律师们不仅需要非常谨慎地考虑法官的比喻是否合适,还需要自己主动去用更生活的比喻,简洁地说明自己的立场。
5、哈利·波特!
甲骨文律师:
就拿“哈利·波特”来说,要是有人用这本书的章节名、人物名,还有其他关键部分组合起来,写了一本自己的书,然后出售——这是完全抄袭,获取商业利益,影响原作品的市场价值,显然是不公平的。
谷歌律师回应:
API接口不是书的章节名,只是书本身的结构。
一本书有书脊,按照页码顺序排列,这是所有书固有的结构和阅读形式,不是“哈利·波特”独有的。

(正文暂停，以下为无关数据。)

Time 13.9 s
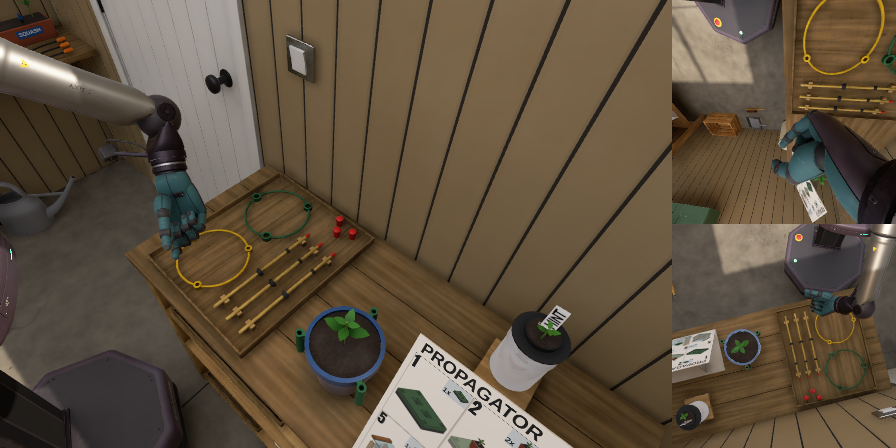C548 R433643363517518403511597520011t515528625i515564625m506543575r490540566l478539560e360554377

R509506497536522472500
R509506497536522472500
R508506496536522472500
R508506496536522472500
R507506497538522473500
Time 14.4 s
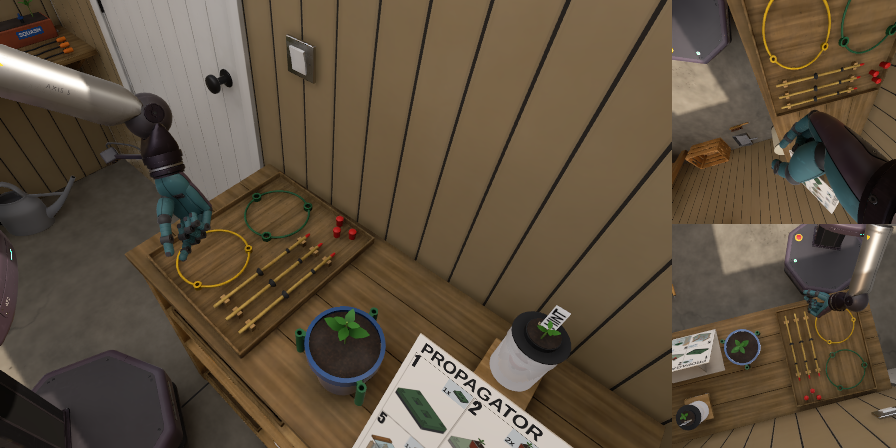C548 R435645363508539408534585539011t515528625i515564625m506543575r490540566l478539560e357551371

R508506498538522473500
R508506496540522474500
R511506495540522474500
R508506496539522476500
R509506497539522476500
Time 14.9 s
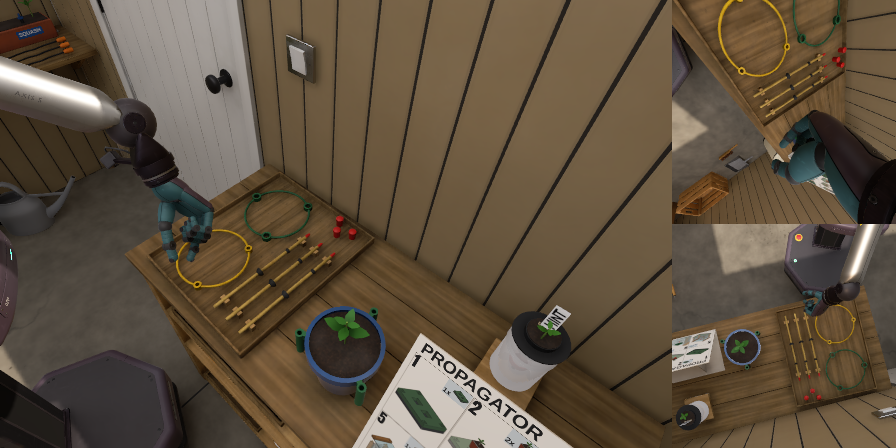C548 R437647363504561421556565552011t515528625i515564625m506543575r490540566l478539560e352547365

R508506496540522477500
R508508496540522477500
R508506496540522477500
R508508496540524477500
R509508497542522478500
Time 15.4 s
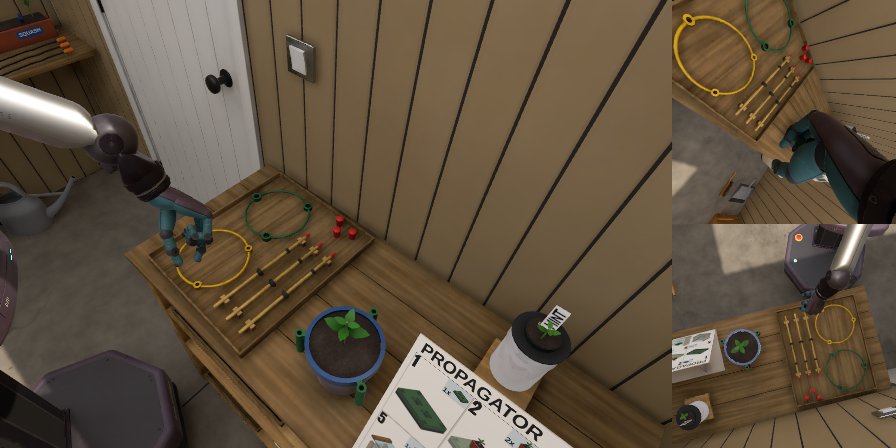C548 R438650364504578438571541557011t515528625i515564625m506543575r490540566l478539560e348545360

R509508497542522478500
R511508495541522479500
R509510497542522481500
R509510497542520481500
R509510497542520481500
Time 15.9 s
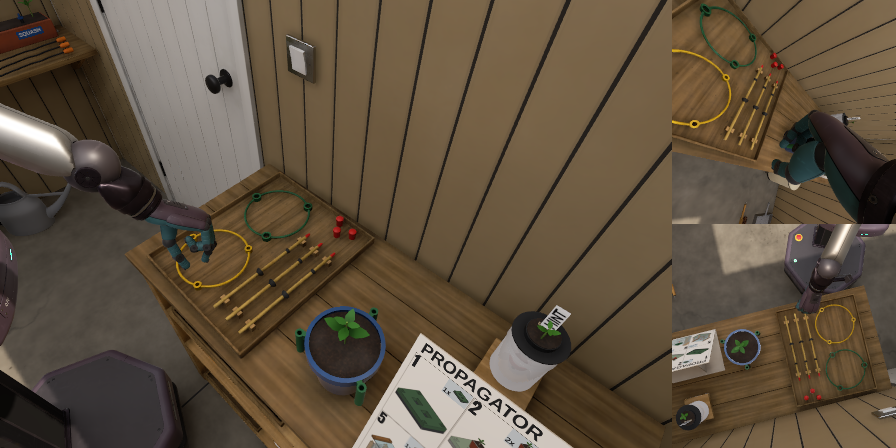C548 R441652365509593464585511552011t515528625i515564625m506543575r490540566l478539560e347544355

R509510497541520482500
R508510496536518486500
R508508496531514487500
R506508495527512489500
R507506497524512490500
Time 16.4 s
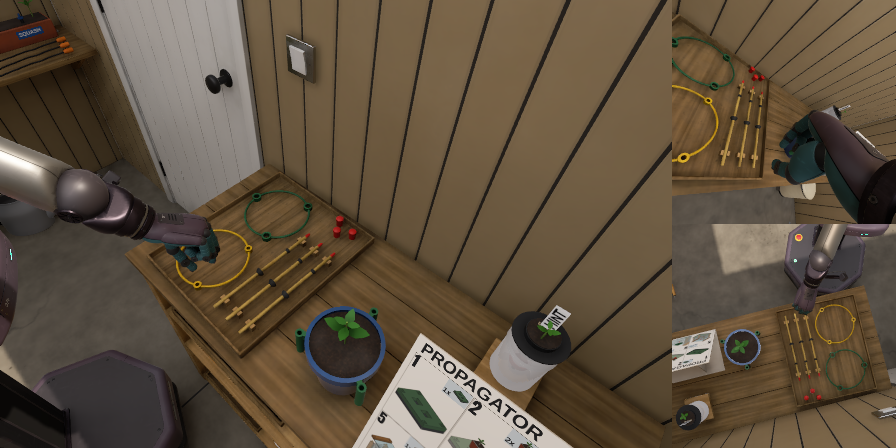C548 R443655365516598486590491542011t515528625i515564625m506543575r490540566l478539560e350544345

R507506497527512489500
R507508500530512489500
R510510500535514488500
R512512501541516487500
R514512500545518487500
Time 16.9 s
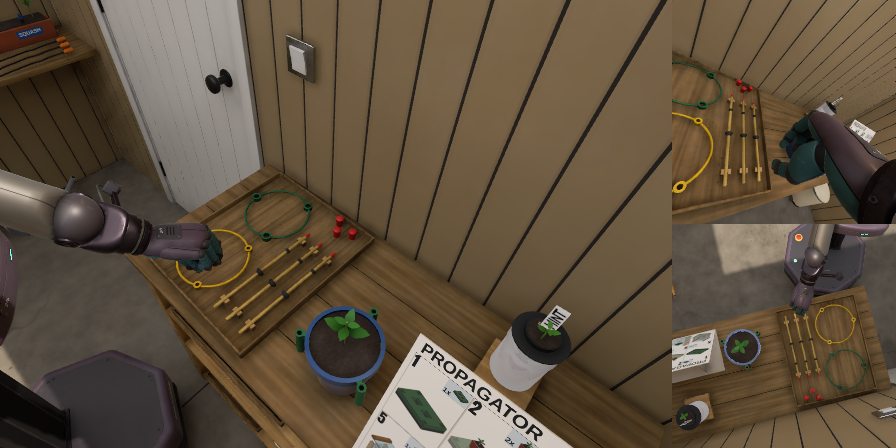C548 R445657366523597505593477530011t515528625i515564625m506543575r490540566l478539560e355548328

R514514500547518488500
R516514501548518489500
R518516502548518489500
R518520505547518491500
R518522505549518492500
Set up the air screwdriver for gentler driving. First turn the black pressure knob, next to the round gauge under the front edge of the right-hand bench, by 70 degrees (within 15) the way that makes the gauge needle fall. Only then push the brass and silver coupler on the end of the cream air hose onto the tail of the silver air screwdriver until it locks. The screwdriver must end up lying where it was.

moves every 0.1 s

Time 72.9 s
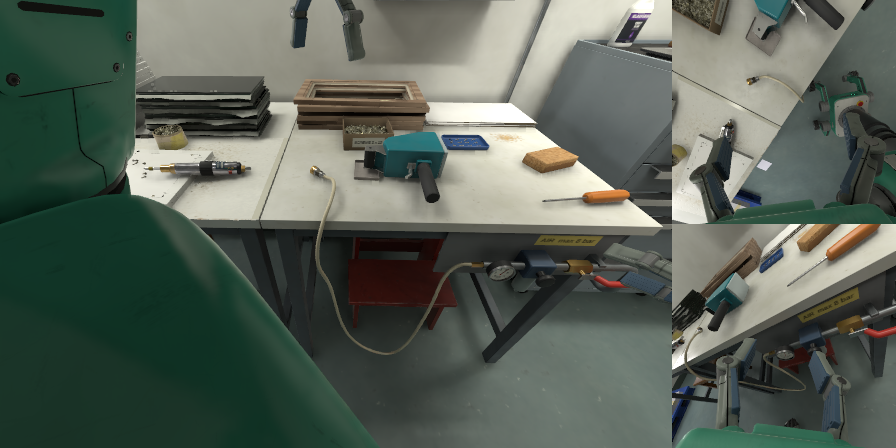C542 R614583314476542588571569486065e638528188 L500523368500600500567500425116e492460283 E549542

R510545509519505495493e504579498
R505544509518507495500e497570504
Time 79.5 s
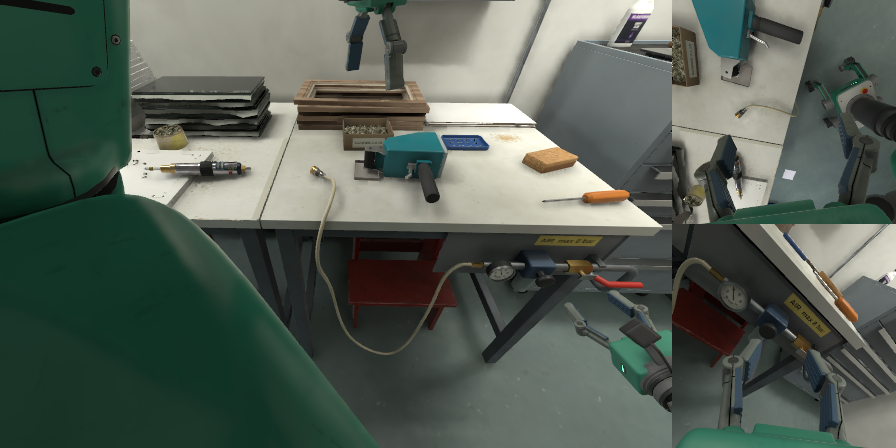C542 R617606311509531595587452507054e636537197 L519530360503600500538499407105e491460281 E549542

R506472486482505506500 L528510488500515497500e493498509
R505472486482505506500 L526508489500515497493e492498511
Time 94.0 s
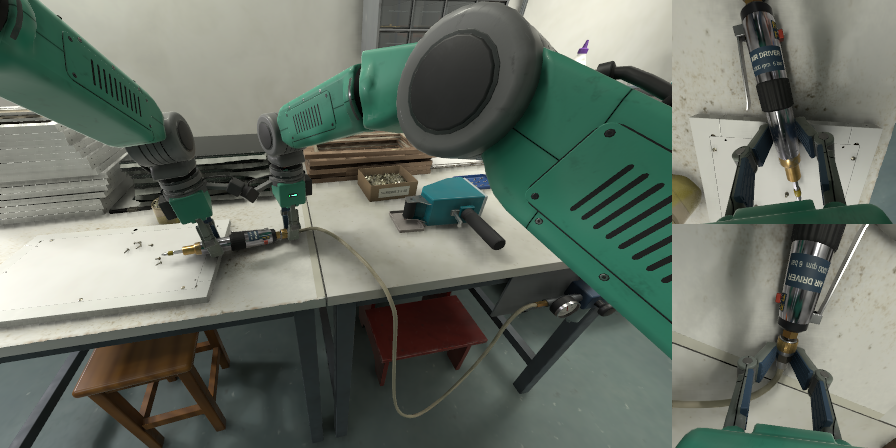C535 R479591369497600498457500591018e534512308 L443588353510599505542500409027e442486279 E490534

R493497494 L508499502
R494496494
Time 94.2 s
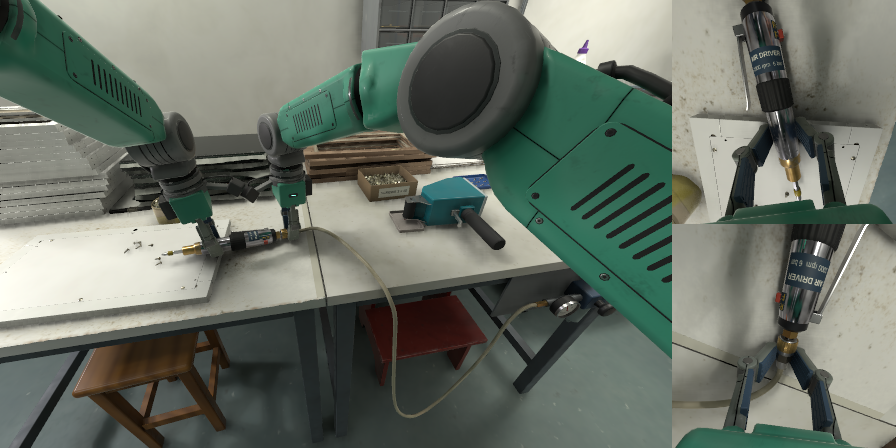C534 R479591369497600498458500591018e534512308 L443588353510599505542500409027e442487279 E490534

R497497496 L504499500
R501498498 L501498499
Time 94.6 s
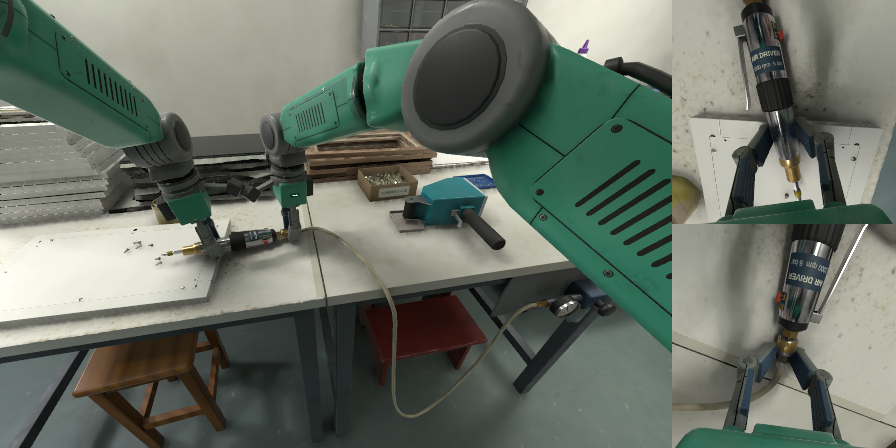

图丨pixbaby在所有的类比中,和对法官问题的回答中,双方都坚守了各自的要点。
但双方说明的方式略有不同。甲骨文律师为了说明代码的复杂性,会反复说明代码本身;而谷歌的律师更简洁,紧扣“通用+唯一”这两点。
最后的结果是,谷歌赢了。
搞科普不易
法庭上搞科普……更不易
在法庭上,律师们对比喻要非常小心。毕竟,谣言用的比喻通常比科普要简单、日常、深入人心,所以谣言传播起来效果惊人。对方律师当然不是传播谣言,但是在打比方这件事上,让人能听懂、易接受很重要。
在这点上,谷歌的律师做出了很好的展示。回答法官时,他要么说“这个比喻其实对我们有利”(保险箱的比喻)然后开始阐述,要么说“并不是这种情况”(语言的比喻),然后继续用这个比喻扩展,让法官紧扣在实际事物上没有进入代码的坑。
法庭辩论并不是真正的科学研究,而是一种有倾向性的“科普”。律师们的判断力必须准确且迅速,把法官和对方的比喻纳入自己的体系里来应对。
知识产权的诉讼越来越多,需要的各领域的专业人才也越来越多。现在很多法院都有专门的“技术调查官”,广收人才,用科技人才来帮助实现法律公正。科普人面临的难题,律师们也会遇到,比如,如何借用简洁轻松的方式,解释一种事物。